Mixed martial arts record
- Total: 27
- Wins: 18
- By knockout: 6
- By submission: 1
- By decision: 11
- Losses: 9
- By knockout: 1
- By submission: 3
- By decision: 5

Other information
- Mixed martial arts record from Sherdog

= Marc Diakiese =

English mixed martial artist

Marc Diakiese (born 16 March 1993) is an English professional mixed martial artist who currently competes in the Lightweight division of Oktagon MMA He formerly competed for the Ultimate Fighting Championship, Bellator MMA, Professional Fighters League, Caged Steel and BAMMA, where he is the former BAMMA British Lightweight Champion.

== Background ==

Aged 17, Diakiese began training in mixed martial arts to keep fit and stay out of trouble. Before turning professional, he worked as a railway engineer. Diakiese was also a promising footballer before committing to mixed martial arts.

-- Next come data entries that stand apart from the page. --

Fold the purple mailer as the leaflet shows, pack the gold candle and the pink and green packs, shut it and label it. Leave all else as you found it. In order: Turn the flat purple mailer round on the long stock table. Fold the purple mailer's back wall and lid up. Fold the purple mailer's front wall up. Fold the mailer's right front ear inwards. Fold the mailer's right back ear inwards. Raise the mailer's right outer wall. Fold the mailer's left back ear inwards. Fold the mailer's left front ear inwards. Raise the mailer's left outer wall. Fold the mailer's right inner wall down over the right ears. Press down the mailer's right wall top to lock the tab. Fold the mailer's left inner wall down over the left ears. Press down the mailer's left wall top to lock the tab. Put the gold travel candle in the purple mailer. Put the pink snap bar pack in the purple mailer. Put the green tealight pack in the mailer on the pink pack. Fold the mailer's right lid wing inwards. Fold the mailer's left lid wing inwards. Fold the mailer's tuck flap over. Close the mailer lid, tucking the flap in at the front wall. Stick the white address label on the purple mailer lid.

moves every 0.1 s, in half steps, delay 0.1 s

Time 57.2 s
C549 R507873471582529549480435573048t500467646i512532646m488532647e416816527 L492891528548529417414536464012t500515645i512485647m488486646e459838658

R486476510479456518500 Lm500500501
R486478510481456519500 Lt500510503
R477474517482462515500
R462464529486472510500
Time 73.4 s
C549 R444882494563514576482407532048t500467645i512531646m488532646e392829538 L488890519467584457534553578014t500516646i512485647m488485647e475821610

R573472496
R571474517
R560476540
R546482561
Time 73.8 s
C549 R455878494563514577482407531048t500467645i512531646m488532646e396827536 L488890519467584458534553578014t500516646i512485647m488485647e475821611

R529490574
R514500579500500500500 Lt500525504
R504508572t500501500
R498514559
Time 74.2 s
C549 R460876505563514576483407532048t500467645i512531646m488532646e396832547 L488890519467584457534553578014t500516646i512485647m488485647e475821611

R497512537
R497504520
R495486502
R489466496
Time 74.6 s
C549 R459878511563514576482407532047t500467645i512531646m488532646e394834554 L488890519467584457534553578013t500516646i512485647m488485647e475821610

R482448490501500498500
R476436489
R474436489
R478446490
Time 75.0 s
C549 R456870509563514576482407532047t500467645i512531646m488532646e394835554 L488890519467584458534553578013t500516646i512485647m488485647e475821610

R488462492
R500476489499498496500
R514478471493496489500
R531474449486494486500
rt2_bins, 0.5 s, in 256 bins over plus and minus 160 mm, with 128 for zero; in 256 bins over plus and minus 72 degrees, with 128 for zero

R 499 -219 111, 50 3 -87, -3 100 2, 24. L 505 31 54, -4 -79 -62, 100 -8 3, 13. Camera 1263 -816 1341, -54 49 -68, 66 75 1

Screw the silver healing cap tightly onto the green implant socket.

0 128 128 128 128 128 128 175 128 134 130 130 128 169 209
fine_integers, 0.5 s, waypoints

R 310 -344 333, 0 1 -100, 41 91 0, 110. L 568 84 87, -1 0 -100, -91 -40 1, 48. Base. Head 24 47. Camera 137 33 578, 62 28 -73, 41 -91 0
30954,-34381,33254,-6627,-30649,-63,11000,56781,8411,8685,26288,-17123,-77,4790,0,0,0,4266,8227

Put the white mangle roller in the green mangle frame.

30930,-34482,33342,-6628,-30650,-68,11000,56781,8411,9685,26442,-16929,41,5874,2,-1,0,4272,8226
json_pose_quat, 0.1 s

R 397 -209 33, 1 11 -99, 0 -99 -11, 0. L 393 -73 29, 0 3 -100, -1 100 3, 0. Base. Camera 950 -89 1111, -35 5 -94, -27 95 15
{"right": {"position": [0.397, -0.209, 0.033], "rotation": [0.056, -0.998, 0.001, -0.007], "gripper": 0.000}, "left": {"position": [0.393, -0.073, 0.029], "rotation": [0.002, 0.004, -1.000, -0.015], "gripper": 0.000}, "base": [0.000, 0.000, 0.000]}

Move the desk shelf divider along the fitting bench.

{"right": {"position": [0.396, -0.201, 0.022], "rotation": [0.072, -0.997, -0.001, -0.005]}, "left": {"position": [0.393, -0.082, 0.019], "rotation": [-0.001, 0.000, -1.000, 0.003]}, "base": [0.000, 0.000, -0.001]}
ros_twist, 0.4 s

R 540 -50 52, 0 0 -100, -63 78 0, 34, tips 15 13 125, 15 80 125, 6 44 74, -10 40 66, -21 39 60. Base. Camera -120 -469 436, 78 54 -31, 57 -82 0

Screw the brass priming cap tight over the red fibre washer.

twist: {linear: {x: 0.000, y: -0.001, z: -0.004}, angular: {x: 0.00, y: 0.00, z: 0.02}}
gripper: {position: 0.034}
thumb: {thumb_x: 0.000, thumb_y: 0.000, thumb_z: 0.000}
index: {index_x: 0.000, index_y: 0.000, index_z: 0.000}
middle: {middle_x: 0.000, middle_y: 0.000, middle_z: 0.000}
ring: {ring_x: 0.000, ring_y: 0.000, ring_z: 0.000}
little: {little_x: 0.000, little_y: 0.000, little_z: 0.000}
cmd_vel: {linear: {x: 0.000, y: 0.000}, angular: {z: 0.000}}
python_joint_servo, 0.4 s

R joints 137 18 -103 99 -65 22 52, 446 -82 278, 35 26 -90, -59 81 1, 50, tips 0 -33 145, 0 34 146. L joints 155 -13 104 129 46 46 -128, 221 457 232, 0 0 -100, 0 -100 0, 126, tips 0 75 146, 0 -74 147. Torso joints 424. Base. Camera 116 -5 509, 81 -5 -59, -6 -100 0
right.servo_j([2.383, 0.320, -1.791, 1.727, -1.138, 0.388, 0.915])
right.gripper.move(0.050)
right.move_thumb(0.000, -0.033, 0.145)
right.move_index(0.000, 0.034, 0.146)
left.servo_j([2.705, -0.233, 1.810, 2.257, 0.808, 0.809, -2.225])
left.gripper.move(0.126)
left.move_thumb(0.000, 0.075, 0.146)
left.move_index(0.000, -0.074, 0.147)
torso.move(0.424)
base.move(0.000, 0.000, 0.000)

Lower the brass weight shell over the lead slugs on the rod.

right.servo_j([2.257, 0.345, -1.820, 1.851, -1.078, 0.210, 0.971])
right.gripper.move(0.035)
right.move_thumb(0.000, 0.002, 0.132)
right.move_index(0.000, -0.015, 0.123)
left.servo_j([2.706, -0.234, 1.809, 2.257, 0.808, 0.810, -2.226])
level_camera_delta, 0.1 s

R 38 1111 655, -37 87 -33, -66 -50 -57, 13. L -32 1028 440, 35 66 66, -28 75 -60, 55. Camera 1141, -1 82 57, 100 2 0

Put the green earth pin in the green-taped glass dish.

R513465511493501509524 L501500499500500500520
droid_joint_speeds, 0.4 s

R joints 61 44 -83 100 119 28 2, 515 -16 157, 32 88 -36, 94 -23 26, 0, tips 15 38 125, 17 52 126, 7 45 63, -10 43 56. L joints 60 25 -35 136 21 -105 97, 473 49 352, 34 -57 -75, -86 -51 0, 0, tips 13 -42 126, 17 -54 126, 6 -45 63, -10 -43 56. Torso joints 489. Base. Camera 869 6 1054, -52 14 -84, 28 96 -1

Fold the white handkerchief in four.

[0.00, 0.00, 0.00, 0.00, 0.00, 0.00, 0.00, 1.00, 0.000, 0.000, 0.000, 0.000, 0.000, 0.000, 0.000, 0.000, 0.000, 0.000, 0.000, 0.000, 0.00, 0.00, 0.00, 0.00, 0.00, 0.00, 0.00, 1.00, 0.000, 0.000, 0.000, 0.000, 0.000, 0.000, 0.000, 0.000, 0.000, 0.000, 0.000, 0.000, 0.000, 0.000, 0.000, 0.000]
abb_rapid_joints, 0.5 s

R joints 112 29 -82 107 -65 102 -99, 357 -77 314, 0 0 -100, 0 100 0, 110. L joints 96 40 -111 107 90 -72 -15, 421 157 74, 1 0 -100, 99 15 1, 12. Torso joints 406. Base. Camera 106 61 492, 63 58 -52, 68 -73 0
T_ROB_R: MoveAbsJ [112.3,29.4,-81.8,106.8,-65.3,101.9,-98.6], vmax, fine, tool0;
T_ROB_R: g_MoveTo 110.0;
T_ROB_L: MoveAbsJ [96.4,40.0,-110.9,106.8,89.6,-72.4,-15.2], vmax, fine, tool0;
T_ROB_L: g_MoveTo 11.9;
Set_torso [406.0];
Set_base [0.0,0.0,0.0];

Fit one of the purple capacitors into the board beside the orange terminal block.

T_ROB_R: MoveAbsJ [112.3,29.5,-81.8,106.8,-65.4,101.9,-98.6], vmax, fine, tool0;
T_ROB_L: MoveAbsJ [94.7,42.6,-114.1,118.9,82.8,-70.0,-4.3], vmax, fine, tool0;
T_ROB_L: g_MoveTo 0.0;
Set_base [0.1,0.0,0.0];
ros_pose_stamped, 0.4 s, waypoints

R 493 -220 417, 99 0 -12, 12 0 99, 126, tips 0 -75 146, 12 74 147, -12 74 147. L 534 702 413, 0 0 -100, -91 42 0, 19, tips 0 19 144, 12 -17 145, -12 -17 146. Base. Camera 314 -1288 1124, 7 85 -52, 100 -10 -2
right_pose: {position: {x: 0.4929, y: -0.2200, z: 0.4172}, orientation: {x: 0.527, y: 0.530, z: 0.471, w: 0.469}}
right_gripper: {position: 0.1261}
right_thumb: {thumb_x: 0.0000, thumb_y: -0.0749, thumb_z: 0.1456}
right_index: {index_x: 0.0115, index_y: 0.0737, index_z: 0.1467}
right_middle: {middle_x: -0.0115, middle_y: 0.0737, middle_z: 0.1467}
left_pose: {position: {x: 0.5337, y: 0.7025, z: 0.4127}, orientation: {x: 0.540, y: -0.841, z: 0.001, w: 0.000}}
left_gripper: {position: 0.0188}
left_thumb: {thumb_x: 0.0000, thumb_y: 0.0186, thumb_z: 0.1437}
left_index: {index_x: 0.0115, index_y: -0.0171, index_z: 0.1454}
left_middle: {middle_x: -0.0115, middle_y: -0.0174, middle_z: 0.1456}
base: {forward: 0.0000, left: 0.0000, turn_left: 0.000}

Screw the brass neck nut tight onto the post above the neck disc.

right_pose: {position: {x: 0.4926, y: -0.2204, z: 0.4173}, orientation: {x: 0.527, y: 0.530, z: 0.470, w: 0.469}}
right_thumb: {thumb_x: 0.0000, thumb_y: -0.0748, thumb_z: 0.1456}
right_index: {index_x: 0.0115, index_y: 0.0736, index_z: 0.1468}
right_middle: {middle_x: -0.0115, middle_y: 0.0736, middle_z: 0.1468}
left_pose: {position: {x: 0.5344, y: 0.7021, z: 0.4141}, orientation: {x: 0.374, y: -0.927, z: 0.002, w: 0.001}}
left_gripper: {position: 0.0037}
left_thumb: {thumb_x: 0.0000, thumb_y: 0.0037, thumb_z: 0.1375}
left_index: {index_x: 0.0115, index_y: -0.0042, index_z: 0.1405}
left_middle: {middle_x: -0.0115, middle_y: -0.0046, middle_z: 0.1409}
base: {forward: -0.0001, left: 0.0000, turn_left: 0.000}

==Mixed martial arts career==
===Early career===
As an amateur, Diakiese went 9–0 and simultaneously held three different titles. He turned professional in 2013 after struggling to find willing opponents.

===BAMMA===
After four wins in under a year in regional promotions, Diakiese joined BAMMA on a five-fight contract in 2014. In September, he made his promotional debut against Jefferson George at BAMMA 16 and won the fight by unanimous decision. In December, he beat Vernon O'Neill via unanimous decision at BAMMA 17.

In March 2015, Diakiese faced Jack McGann at BAMMA 19 for the vacant Lightweight Championship. He won the fight by unanimous decision. In September, he defended his title at BAMMA 22 with a knockout 24 seconds into the first round against Rick Selvarajah. In February 2016, Diakiese signed a new deal with the promotion.

Three months later, he successfully defended his title for a second time with another first-round knockout. Diakiese finished Kane Mousah in 36 seconds at BAMMA 25 and subsequently earned a UFC contract.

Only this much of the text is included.